California requested flexibility to temporarily extend the timeframe to reinstate services and benefits to an individual who files a fair hearing request under 42 C.F.R. § 431.221(d).  Under 42 C.F.R. § 431.231(a), states have the option to reinstate services if a beneficiary requests a fair hearing not more than 10 days after the date of action (e.g., the date of termination).  Under section 1135(b)(5) of the Act, CMS approves a waiver to allow the state to extend this timeframe so that it may reinstate services and benefits for beneficiaries who request a fair hearing more than 10 days after the date of action, but not to exceed the time permitted (under either the state plan or under an approved section 1135 waiver) for beneficiaries to request a fair hearing.  The state should reinstate the individual's services and benefits as quickly as practicable.

Modification of 42 C.F.R. §438.420(a)(i) timeframe to continue or reinstate benefits

California has requested a waiver under section 1135 of the Act to modify the timelines for some specific requirements in 42 C.F.R. Part 438.  Federal regulations at 42 C.F.R. Part 438, Subpart F establish appeals and grievance requirements for Medicaid managed care.  Section 1135 of the Act does not provide authority to waive appeal and grievance requirements or waive timelines and deadlines; however, CMS does have authority to modify timeframes for required activities during an emergency period under section 1135(b)(5) of the Act.
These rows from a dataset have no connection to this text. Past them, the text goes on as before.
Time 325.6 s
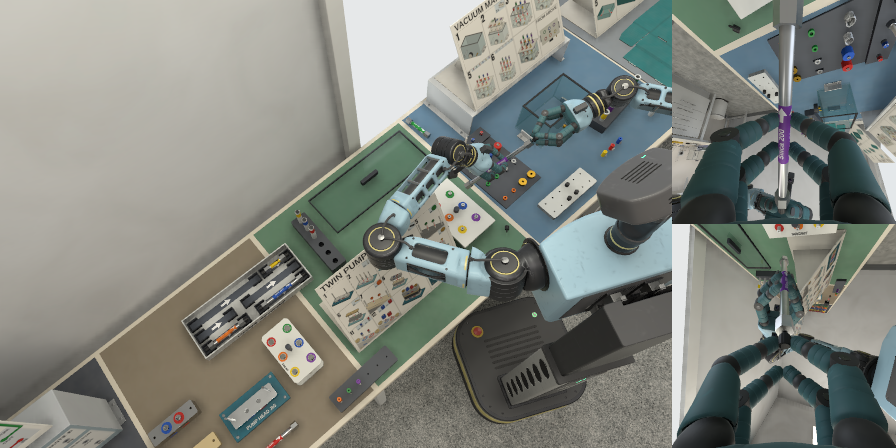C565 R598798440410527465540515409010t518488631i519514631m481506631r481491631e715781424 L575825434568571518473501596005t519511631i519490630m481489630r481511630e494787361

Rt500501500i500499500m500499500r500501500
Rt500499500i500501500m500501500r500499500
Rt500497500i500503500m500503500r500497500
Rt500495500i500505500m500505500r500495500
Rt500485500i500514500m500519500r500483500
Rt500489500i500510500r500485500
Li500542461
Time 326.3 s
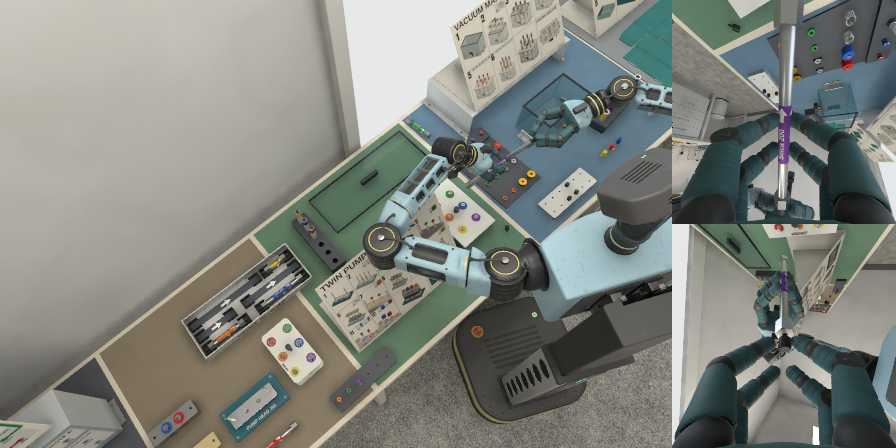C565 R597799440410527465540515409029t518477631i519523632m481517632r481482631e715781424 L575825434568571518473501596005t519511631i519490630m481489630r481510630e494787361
Therefore, CMS approves the following through the end of the public health emergency:  Modification of the timeframe under 42 C.F.R. § 438.420(a)(i) to allow the Medicaid managed care plan to continue benefits if requested within the current 10-day time frame or reinstate benefits for the enrollee when the individual requests continuation of benefits between 11 and 30 days if the managed care plan has not yet made a decision on the appeal or the State fair hearing is pending.  The managed care plan will not seek reimbursement or payment for the additional days of services furnished during this period (aside from otherwise applicable cost sharing if any) from the enrollee.

Duration of Approved Waivers 

Unless otherwise specified above, the section 1135 waivers described herein are effective January 1, 2021 and will terminate upon termination of the public health emergency, including any extensions. In no case will any of these waivers extend past the last day of the public health emergency (or any extension thereof).